Essentially, the CP2000 program takes advantage of the unique features of CompactPCI, using them as a foundation for the program. The program leverages such capabilities as hot swap and the benefits of the Intelligent Peripheral Management Interface (IPMI) software standard and signaling support.
Recognizing that failures are bound to occur, high-availability systems incorporate redundant resources for key hardware parts. To ensure continued service, those backup resources are immediately switched in when a failure occurs. Leveraging the high-availability capabilities of its extended CompactPCI hardware, Sun has built redundancy into CP2000 at multiple levels.
The most important features are the hot swappable I/O and controller cards. It is relatively simple to implement a traditional hardware-based hot swap technique, and existing sub-specifications define how to address the hardware issues involved. It is, however, much more challenging to create a mechanism for handling the failure of an I/O controller or a system controller. One possibility is to create a mirror system, make sure it is standing by, and then have everything fail over to it. But that is an expensive option.
A second option is to use a redundant controller. This can be complicated, since the system controller arbitrates the bus. It is important to establish how the redundant controller will take over all of the failed controller's operations without disrupting system operation.
Sun's solution builds on the CP2000's dual-bus architecture by providing a way to make applications hot swap-aware. This ensures that failures are handled seamlessly in software and that failed hardware can be simply "swapped out" while the system remains online. The mechanism is called alternate pathing.
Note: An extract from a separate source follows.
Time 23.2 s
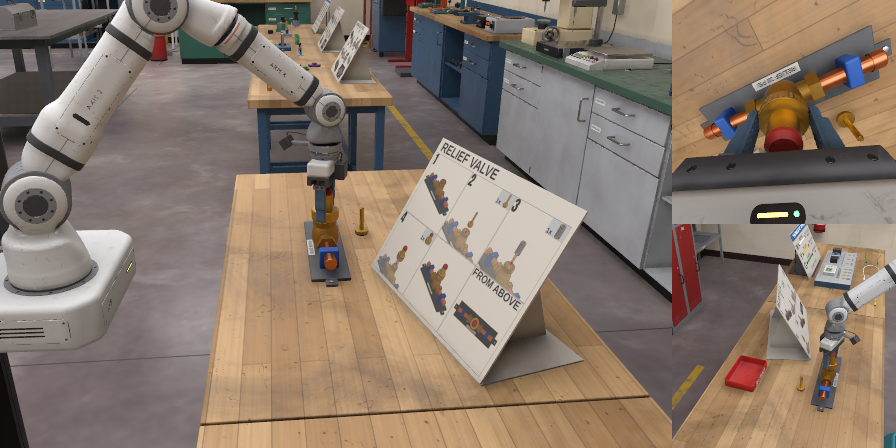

With this method, disk and network operations can be automatically redirected to a predefined alternate path should a failure occur, thereby assuring that I/O cards can be serviced without any disruption to the systems. Each I/O device connects to two I/O controllers, and there are two separate electrical pathways to the I/O device. If one system controller fails, the application is informed and can direct the system to switch to the alternate controller. The key is that the switch occurs automatically whenever a path failure is detected.
Sun's architecture allows applications that are not hot swap-aware to take advantage of hot swap hardware by use of alternate-pathing technology. Applications can also register with the framework to be notified about specific events. Thus, it is possible to develop enhanced applications that are fully involved with any hot swap events. This is useful for capacity upgrades. For example, it is possible to add extra LAN cards to a running system and advise the application that they are ready for use.
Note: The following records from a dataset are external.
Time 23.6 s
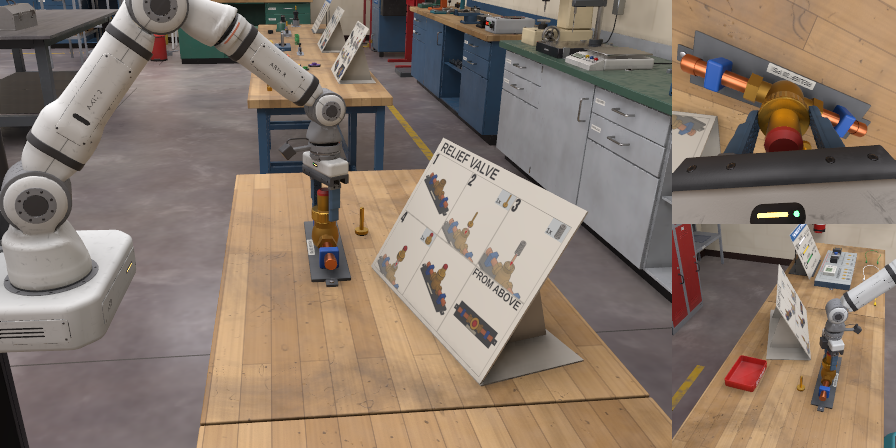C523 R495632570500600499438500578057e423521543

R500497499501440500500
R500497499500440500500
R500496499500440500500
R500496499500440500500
Another important benefit of alternate pathing is that it supports dynamic reconfiguration, which allows the operating system to react to system hardware changes. The combination of alternate pathing and dynamic reconfiguration enables administrators to perform online repair and reconfiguration of servers, increasing application, or service-level, availability. The dynamic reconfiguration software allows the operating system to notify the application of a change in hardware resources.
The overall benefit of these extensions is the creation of a standards-based platform with the level of high availability that telcos demand.